Love and hugs to you all, and thanks for your continued prayers and well wishes for the three of us (not the four of us, as one of us in this photo may occasionally contend -- I won't say who he is, except that he has facial hair).


xoxo
kirsten

P.S. A few more belly shots here.
P.P.S. Ultrasound is two weeks from Wednesday. Any guesses as to what we're having? Feel free to cast your vote in the poll at the upper right-hand corner of the blog!!

12 November 2009

it was the beginning of a beautiful friendship

One year ago today, Facebook played a pivotal role in changing my life forever.

kiss

Hi James!! How the heck are you?

These were the first words I wrote on the wall of his Facebook page after accepting his friend request on November 12, 2008. I had no idea then what I was in for. We hadn't kept in touch since our days at Biola and for all I knew, the pictures on his profile page were of his own children.

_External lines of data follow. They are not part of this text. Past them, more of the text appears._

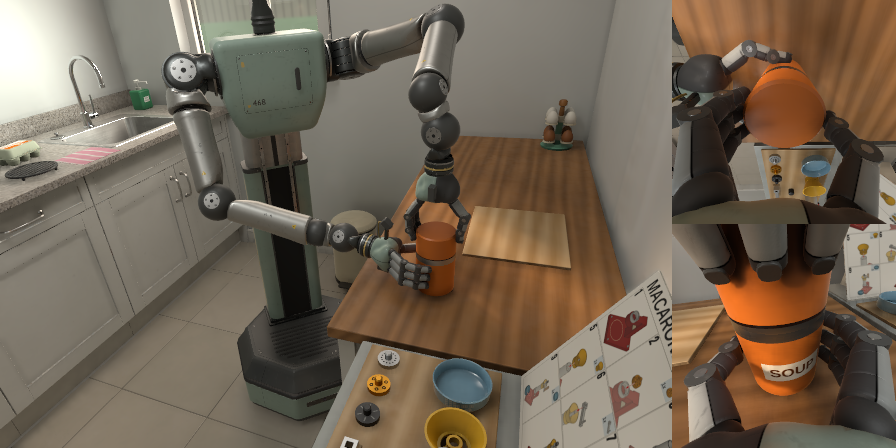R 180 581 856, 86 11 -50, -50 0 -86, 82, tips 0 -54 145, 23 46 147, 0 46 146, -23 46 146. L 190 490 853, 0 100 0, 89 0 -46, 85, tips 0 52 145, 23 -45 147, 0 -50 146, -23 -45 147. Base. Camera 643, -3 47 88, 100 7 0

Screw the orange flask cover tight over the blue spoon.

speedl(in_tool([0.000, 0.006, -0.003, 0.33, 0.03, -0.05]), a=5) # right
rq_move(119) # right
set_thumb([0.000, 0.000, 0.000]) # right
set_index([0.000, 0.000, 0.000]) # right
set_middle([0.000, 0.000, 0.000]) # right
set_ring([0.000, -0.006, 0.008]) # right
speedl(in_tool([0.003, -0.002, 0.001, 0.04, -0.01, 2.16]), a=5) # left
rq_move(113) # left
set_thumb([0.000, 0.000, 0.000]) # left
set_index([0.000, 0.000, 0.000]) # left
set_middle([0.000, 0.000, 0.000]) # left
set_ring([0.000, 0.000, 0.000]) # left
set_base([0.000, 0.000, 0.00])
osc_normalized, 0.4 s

I remember a knot in me relaxing when I learned from his reply that the children in those photos were all nieces and nephews.

After several more replies back and forth, then came a phone call (that one, four and a half hours) and a second phone call (that one, five and a half hours) and a third brief one in which I had to tell him exactly how much I was feeling, and how unexpectedly I was feeling it. Nearly a year before that, I had embraced my singleness enthusiastically. Because of this and the vow of celibacy I knew he had made (and which only God could undo), it was painful for me to tell him that my heart was not available to anyone else.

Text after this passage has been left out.